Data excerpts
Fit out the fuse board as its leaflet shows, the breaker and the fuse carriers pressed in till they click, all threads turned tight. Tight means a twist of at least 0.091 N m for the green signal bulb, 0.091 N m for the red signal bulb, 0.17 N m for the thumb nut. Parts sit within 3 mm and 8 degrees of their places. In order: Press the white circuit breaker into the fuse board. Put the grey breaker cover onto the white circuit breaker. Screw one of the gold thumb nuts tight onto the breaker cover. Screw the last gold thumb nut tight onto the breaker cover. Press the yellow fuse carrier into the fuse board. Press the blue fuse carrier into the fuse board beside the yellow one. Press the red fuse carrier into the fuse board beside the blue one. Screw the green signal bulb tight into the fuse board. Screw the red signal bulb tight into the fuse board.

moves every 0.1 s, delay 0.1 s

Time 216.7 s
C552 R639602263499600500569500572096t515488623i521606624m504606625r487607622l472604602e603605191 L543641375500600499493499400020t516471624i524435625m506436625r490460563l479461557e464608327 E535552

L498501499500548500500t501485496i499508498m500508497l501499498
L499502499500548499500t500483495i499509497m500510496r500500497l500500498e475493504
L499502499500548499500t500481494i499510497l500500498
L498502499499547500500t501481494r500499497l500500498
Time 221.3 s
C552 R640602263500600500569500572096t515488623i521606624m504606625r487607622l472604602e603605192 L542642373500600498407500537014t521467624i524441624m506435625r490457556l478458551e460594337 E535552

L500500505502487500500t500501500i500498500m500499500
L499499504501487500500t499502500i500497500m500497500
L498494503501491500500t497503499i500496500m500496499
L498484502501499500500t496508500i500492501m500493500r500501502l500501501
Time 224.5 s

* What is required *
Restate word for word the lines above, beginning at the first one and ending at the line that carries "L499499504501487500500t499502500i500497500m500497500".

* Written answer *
Fit out the fuse board as its leaflet shows, the breaker and the fuse carriers pressed in till they click, all threads turned tight. Tight means a twist of at least 0.091 N m for the green signal bulb, 0.091 N m for the red signal bulb, 0.17 N m for the thumb nut. Parts sit within 3 mm and 8 degrees of their places. In order: Press the white circuit breaker into the fuse board. Put the grey breaker cover onto the white circuit breaker. Screw one of the gold thumb nuts tight onto the breaker cover. Screw the last gold thumb nut tight onto the breaker cover. Press the yellow fuse carrier into the fuse board. Press the blue fuse carrier into the fuse board beside the yellow one. Press the red fuse carrier into the fuse board beside the blue one. Screw the green signal bulb tight into the fuse board. Screw the red signal bulb tight into the fuse board.

moves every 0.1 s, delay 0.1 s

Time 216.7 s
C552 R639602263499600500569500572096t515488623i521606624m504606625r487607622l472604602e603605191 L543641375500600499493499400020t516471624i524435625m506436625r490460563l479461557e464608327 E535552

L498501499500548500500t501485496i499508498m500508497l501499498
L499502499500548499500t500483495i499509497m500510496r500500497l500500498e475493504
L499502499500548499500t500481494i499510497l500500498
L498502499499547500500t501481494r500499497l500500498
Time 221.3 s
C552 R640602263500600500569500572096t515488623i521606624m504606625r487607622l472604602e603605192 L542642373500600498407500537014t521467624i524441624m506435625r490457556l478458551e460594337 E535552

L500500505502487500500t500501500i500498500m500499500
L499499504501487500500t499502500i500497500m500497500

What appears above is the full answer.